@australian.dev.nerds There is no need to specify additional load or save options upon conversion form MHTML to PDF. You can use the following code to convert MHTML to PDF:
Document doc = new Document(@"in.mhtml");
Aspose.Words does not allocate any unmanaged resources upon loading document, so there is no need to dispose the Document object, it is collected by garbage collector once Document object is out of scope.
LoadOptions is a base class for HtmlLoadOptions, so all options available in LoadOptions class are also available in HtmlLoadOptions class. HtmlLoadOptions also provides properties which are specific for HTML-like formats.
Could you please attach your input MHTML document here for testing? We will check the issue and provide you more information. The problem might occur because the image is not available or Aspose.Words does not have access to it. You can implement IResourceLoadingCallback interface if you want to control how Aspose.Words loads external resources when importing a document.
Hello, wonder if no one ever asked to have this as a feature request? Words is not an end user app but a high-end high-priced SDK, flexibility is demanded.
One thing: if we use Words.FileFormatUtil.DetectFileFormat just to check the file format for other purposes (not for opening by Aspose Words) what should I do if default enum Auto is returned?! How to interpret the file type then?
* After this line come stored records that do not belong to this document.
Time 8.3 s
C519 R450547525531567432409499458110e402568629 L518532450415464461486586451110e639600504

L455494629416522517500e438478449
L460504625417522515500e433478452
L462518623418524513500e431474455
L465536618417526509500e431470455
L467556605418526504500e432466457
@australian.dev.nerds I have logged a feature request in our defect tracking system as WORDSNET-25551. We will consider adding such feature.
Words.FileFormatUtil.DetectFileFormat method never returns LoadFormat.Auto. This enum value is used by Document constructor to let Aspose.Words know that it should auto detect load format (default behavior when no load options are passed).
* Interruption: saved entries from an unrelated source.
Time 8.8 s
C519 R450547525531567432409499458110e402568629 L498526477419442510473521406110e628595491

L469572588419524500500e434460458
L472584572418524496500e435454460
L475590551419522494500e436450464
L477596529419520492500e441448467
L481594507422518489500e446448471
@australian.dev.nerds Thank you for additional information. The image in your MHTML document is not accessible. It is not displayed when view the document in browser or when open document in MS Word. The problematic image URL is the following: https://docs.microsoft.com/answers/themes/minerva/images/qna-email-logo.png
If convert document to PDF using MS Word the image is also not loaded: aw.pdf (63.0 KB) ms.pdf (21.5 KB)
Thanks, not so sure, open in browser: Untitled.jpg (20.2 KB)
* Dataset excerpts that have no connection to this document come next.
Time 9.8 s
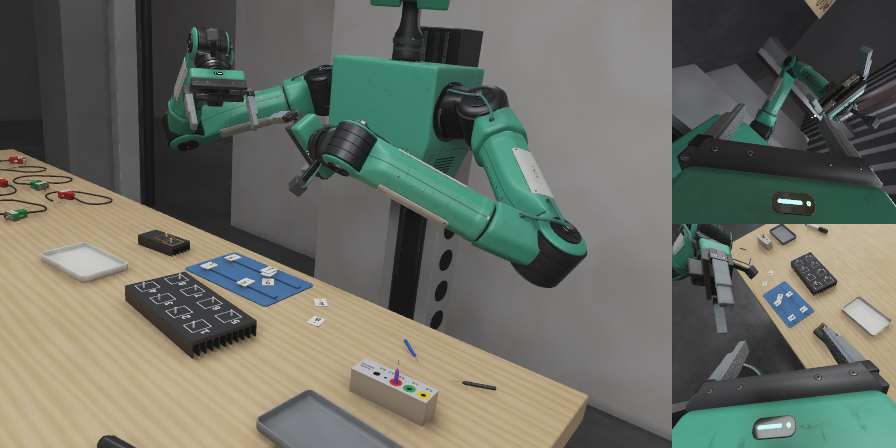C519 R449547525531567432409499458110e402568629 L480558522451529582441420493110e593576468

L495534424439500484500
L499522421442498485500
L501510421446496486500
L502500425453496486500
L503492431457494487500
Anyway, kindly run this project sample to compare Words vs Cells conversion.
Yep, Cells’ output is a waste, but at least it downloads the image, word never get it, tested against many emails: WindowsApplication55.zip (19.6 KB)
Tiff / epub / xps - only saves the 1st page, possible to have all pages in a single file?
And the image download problem I had earlier still exists, I disabled my whole Windows Firewall, can’t find the problem, are you running my exact project code above? If yes, any idea what might be wrong?